Horsburgh lighthouse

The Horsburgh Lighthouse (Chinese: 霍士堡灯塔; Malay: Rumah Api Horsburgh) is a lighthouse which marks the eastern entrance to the Straits of Singapore. It is situated on Pedra Branca island. Singapore's earliest lighthouse by date of completion, it is located approximately 54 kilometres to the east of Singapore and 14 km from the Malaysian state of Johor.

History

The Horsburgh Lighthouse was named after Captain James Horsburgh (September 28, 1762 – May 14, 1836), a Scottish hydrographer from the East India Company, who mapped many seaways around Singapore in the late 18th century and early 19th century. He was called "The Nautical Oracle of the World". His charts and books allowed ships to navigate through treacherous areas of the ocean, saving many lives and property on the seas between China and India. On the wall of the visitors room of the lighthouse there is the following memorial:

A.D. 1851

which in translation reads: The Horsburgh Lighthouse is raised by the British enterprise of British Merchants, and by the liberal aid of the East India Company, to lessen the dangers of navigation, and likewise to hand down, so long as it shall last, in the scene of his useful labours.

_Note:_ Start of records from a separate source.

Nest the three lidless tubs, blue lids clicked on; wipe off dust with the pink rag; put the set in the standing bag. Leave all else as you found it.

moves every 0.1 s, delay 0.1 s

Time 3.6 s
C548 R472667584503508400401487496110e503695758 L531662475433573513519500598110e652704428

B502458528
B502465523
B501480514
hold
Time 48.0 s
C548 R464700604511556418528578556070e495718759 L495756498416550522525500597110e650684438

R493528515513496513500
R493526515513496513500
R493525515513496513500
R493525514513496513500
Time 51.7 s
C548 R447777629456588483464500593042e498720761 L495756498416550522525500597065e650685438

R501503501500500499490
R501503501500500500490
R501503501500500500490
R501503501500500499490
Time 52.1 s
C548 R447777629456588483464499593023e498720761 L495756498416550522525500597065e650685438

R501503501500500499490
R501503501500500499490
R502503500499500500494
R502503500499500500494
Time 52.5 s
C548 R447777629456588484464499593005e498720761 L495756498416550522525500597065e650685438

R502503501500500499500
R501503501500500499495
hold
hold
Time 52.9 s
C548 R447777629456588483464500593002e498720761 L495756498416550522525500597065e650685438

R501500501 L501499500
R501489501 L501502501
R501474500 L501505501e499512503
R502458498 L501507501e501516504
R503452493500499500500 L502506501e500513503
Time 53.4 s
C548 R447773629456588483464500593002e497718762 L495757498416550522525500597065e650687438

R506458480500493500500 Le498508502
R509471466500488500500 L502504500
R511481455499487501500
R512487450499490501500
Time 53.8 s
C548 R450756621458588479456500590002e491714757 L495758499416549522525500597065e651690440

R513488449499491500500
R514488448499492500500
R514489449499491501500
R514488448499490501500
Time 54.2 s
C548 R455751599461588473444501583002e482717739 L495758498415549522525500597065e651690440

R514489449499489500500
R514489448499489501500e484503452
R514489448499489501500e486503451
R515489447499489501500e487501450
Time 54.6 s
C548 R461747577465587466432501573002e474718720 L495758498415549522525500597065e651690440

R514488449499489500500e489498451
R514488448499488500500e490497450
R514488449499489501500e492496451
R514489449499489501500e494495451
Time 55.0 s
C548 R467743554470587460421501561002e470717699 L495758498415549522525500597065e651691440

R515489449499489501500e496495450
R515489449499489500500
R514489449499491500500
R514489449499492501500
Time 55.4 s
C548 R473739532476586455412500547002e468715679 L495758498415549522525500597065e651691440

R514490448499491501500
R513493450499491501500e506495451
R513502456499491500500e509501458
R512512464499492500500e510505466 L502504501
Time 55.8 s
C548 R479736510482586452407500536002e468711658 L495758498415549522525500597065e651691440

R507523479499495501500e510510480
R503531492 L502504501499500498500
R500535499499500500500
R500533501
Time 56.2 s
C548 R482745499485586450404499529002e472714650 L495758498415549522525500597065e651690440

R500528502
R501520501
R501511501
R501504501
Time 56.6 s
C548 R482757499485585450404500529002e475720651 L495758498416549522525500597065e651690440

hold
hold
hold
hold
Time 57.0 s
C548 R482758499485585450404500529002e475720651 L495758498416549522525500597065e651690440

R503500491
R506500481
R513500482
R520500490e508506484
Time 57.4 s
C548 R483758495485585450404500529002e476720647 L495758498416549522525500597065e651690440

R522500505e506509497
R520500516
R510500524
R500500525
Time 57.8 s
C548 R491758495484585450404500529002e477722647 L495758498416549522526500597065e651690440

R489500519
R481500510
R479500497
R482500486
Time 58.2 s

To the Memory of the Great Hydrographer whose name it bears. Col. W. J. Butterworth, c.b. Governor in the Straits of Malacca.

Location

The lighthouse was built over an outcrop of rocks that for centuries was identified on maps as Pedra Branca (white rocks in Portuguese). It was built by John Turnbull Thomson (1821–1884), a government surveyor. In the presence of Governor William John Butterworth and other dignitaries, the lighthouse foundation stone was laid on May 24, 1850 and the lighthouse was completed in 1851. The lighthouse is also known as Pedra Branca Lighthouse.